Le deuxième mouvement poursuit et amplifie le sentiment de mélancolie et de désespoir. Le hautbois énonce sinistrement le nouveau thème, Andantino in modo di canzona, en entonnant un air lugubre accompagné de cordes en pizzicato. Marcano joue, par la suite, sur les contrastes en dépeignant une atmosphère de soulagement momentanée avec les cordes, qui ne tardera pas à céder la place à un climat de nostalgie et de mélancolie envahissante qui mènera finalement les violons à chanter l’air d’ouverture du hautbois. Avec le troisième mouvement, Scherzo puis Allegro, la musique acquiert une perspective plus optimiste, manifestée par des pizzicati qui auraient gagné à être plus synchrones. La symphonie poursuit son élan en crescendo pour finalement aboutir au thème final, Allegro con fuoco, où se déchaîne une frénésie virtuose, faisant gronder des fortissimi, quelques fois exagérés, mais toujours dans le respect de l’harmonie des plans sonores. La recherche du bonheur perdu s’intensifie alors, mais le thème du fatum entrave tout déploiement de lueurs festives. Les fracas des cymbales retentissent à la fin de la pièce, annonçant solennellement le triomphe bien mérité des instrumentistes qui auront fait preuve d’une concentration sans relâchement.

Allegro vivace

La dernière partie du concert est consacrée au célébrissime Allegro vivace de l’Ouverture de Guillaume Tell, composée par Rossini.

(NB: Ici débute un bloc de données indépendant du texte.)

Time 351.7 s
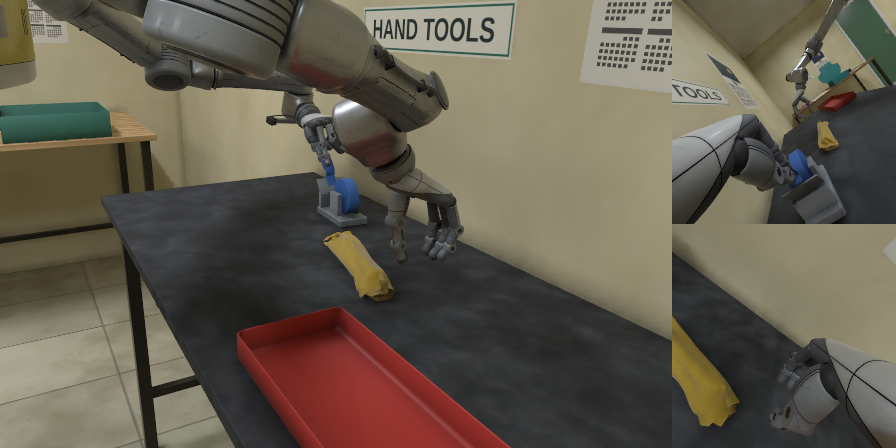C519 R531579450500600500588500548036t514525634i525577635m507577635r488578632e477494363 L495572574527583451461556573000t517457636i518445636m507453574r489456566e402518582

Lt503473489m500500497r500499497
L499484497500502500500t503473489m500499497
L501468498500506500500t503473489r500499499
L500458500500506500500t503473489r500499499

Sous la direction attentive de Marcano, l’orchestre se lance au galop: les motifs déferlent, les mélodies cavalent, les couleurs orchestrales s’intensifient et le discours gagne en singularité. Finalement, les cuivres résonneront une dernière fois dans une sorte de fanfare cadencée par le galop des cordes avant que l’ouverture s’achève avec brio. Les acclamations accourent aussitôt des quatre coins de l’église Saint-Joseph pour saluer le talent de la cheffe vénézuélienne qui ne tarde pas à gratifier son public de plusieurs bis marqués par les rythmes du Mambo. À l’issu de ce concert, on ne peut que féliciter le Festival al-Bustan d’avoir convié cette maestra d’envergure qui a su transcender tous les préjugés et les stéréotypes sans pour autant s’en vanter.